At the same time, such a system, which is in fact embedded in an underground system of crime, also creates some stereotypes and impressions of immorality.  Not only does taking illegal drugs mean, to an observer, that you are now flaunting the law (what other laws might you flaunt?) but also it can be seen as an indication of some kind of depraved moral state. You’re an anti-establishment type, who can trust you?

(Of course this works both ways.  People who want to be seen as anti-establishment might start smoking weed precisely because it’s anti establishment.  I wonder what will happen when it’s made legal).

One question I was asked on a Niagara radio station, which is pretty conservative, is “well, if someone is making a lot of money selling booze in prohibition, what would stop them from continuing to sell when it’s legal. So wouldn’t we have many nefarious characters selling pot if it’s legalized.”
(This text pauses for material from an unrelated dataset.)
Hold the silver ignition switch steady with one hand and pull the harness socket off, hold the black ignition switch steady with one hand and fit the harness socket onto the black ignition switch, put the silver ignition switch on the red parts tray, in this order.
At the time, I had a flip and dismissive answer, and I regret it now.  That answer was “Hey, there are a lot of nefarious characters in the banking industry!” (Full disclosure: my dear elder sister works in that industry)

What I should have said was more historically grounded.  The short answer is yes. But the longer answer is this: many people who ran hotels or hospitality services of some kind really just wanted to make money.  They did it with booze, but when prohibition ended, at least in Ontario (where I do my research), many of these people continued to run hotels, and opened up legal beverage rooms.  Some of them had some trouble at first, selling after hours, selling spirits (which weren’t allowed) selling to people who were not allowed to buy it.  And I’m sure some of them continued to break the laws.

But more of them just began to follow the law. It was lucrative, and even with some pretty tight restrictions on what you could do in a beverage room (couldn’t play music, couldn’t lean on the bar, couldn’t buy whisky, couldn’t go in alone as a man looking to hook up with women unless you came with a  woman) many people, for the sake of order, or money making, or just because it was legal, began to do the right thing.

It is partly for this reason that I called my book “Try to Control Yourself” because it was about instilling self control on citizens. And it was about asking them to try their best to control themselves. It was not, as some argue, a stalinist state.  It was an attempt to control something that was in fact considered very socially problematic, and politically dangerous, too.

So in response to the “nefarious characters” comment, I could have given a more nuanced answer: for many people, it was the law that made them nefarious, not some kind of inner moral corruption.  When that law changed, they could then profit legally from selling what people wanted to buy.  They were no more nefarious than, well, bankers.  Maybe even less so.

How will legalization of pot unfold? Well, it’s tough to say.  But although it might take on the characteristics of early alcohol legalization, there are enough differences, and our society is technically and culturally different enough to create a whole different context for this process.  Keep an eye on this. It will be fascinating.